When a manager can successfully explain to their employees why their work matters, it can help reduce employee intention to leave their employer by up to 50 percent, according to a recent meQuilibrium report. Having employees with a sense of purpose is critical for all companies—even if managers and executives think their sense of purpose should be obvious to everyone.

‘We all want to work at a place where we believe our work matters.’ —Brad Smith

Companies that assume their employees can see the bigger picture and their role in it are often surprised when they do not. One global pharmaceutical company that asked meQuilibrium to assess its work environment found a particularly low sense of purpose among employees in its financial division. In response, the company’s leadership clarified for its finance employees the explicit connection between the work they do and the company’s mission to eradicate various illnesses and diseases—helping them take pride in their purpose.

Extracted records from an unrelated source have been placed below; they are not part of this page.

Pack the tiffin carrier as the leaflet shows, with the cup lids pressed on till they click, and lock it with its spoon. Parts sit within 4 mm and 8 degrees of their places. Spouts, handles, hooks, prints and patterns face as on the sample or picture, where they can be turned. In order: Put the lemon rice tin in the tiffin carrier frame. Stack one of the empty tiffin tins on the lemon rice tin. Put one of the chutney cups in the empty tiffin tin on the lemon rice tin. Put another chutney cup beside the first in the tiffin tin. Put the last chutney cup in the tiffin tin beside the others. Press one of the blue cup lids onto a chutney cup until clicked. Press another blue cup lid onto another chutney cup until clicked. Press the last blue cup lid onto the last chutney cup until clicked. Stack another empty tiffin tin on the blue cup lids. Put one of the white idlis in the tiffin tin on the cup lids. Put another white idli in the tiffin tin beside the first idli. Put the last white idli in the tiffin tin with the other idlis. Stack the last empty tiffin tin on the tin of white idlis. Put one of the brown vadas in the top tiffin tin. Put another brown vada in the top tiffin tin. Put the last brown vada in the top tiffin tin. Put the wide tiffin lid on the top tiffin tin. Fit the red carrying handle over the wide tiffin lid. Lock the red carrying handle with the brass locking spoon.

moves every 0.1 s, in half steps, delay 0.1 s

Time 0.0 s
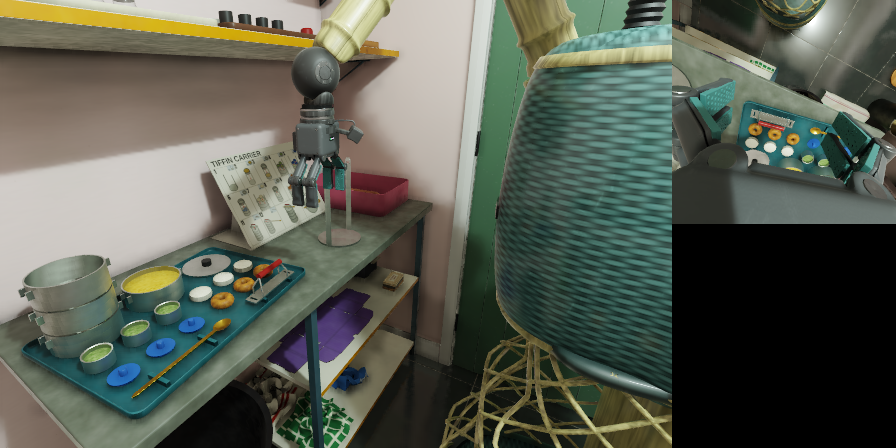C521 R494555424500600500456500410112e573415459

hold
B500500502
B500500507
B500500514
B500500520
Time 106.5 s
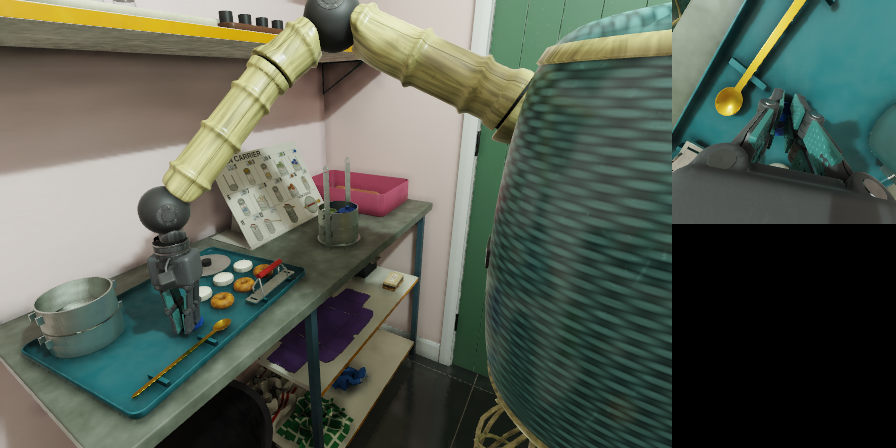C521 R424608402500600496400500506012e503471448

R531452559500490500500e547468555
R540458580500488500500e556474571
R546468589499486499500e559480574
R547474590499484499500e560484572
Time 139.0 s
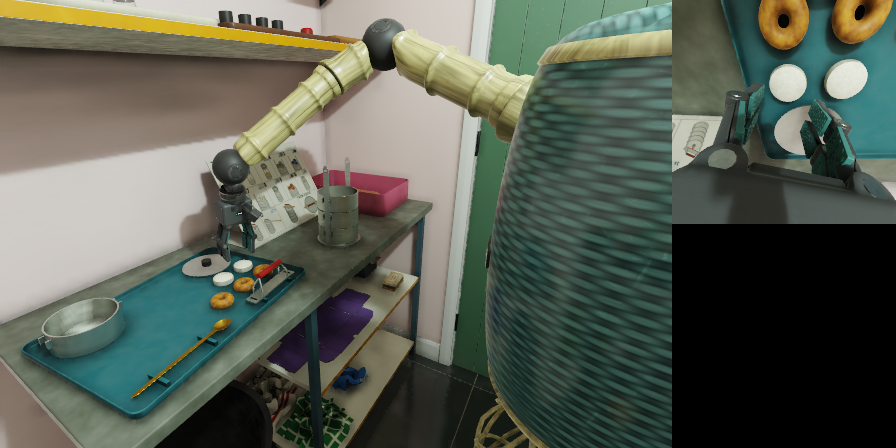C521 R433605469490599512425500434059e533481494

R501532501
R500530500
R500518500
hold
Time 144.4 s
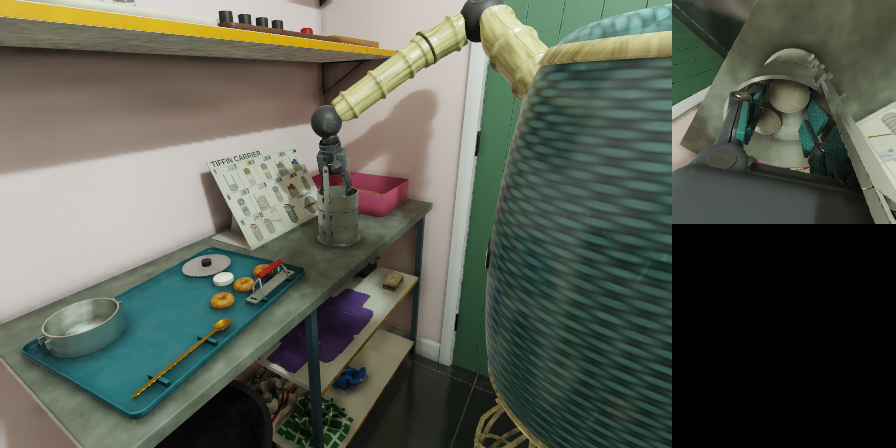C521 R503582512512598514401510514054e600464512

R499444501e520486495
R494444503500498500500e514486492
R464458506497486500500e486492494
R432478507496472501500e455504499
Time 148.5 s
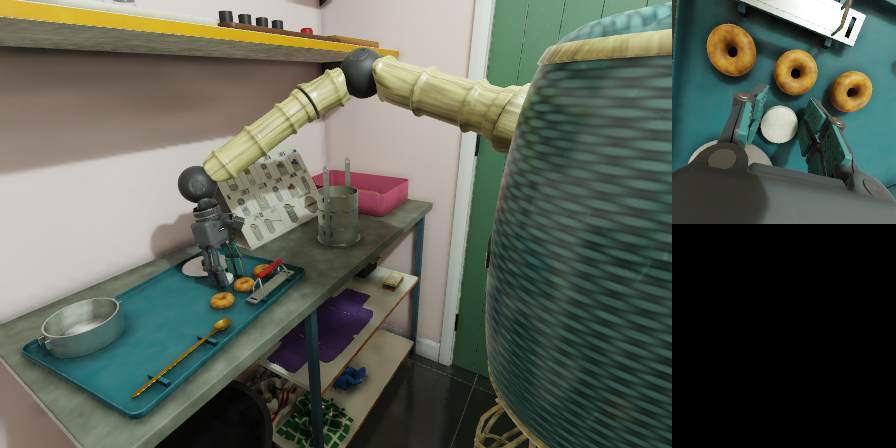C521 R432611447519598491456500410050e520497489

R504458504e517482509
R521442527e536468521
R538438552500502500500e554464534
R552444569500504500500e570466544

4. Improve employee engagement.

For companies with a remote or hybrid workplace, employee engagement is particularly vital. One way that Ontellus—an online records retrieval company in Houston—does this is by pairing each of their new remote employees with a mentor who is tuned in to the company’s culture, history and procedures. “This way, they know they have someone to reach out to at any time,” says Lori Neal, Ontellus’ senior vice president of human resources.

That initial virtual meeting between new employees and their mentors lasts up to 90 minutes, giving the new hire time to ask questions about anything they want clarified. In addition, Ontellus holds monthly town hall meetings with its 600 employees and offers virtual lunches on a variety of topics that are typically employee-led. “I don’t believe there is such a thing as over-communication,” Neal says.

5. Make AI your ally.

Instead of fearing AI, the leadership at Paycor, a human resource software provider headquartered in Cincinnati, has made a New Year’s resolution to further explore how their employees and clients can use AI as a valuable tool, says Paaras Parker, Paycor’s chief human resources officer. 

“To be more comfortable with AI, we have to learn to trust it more,” Parker says. She personally uses ChatGPT to determine which repetitive tasks she may be able to delegate to AI so Paycor’s employees can be freed up to focus on bigger things. Parker says she also anticipates that Paycor can harness AI in ways that will benefit their customers. “The more employees learn to safely play with AI,” she says, “the more we can dream up what we can do for our customers.”

Bruce Horovitz is a freelance writer based in Falls Church, Va.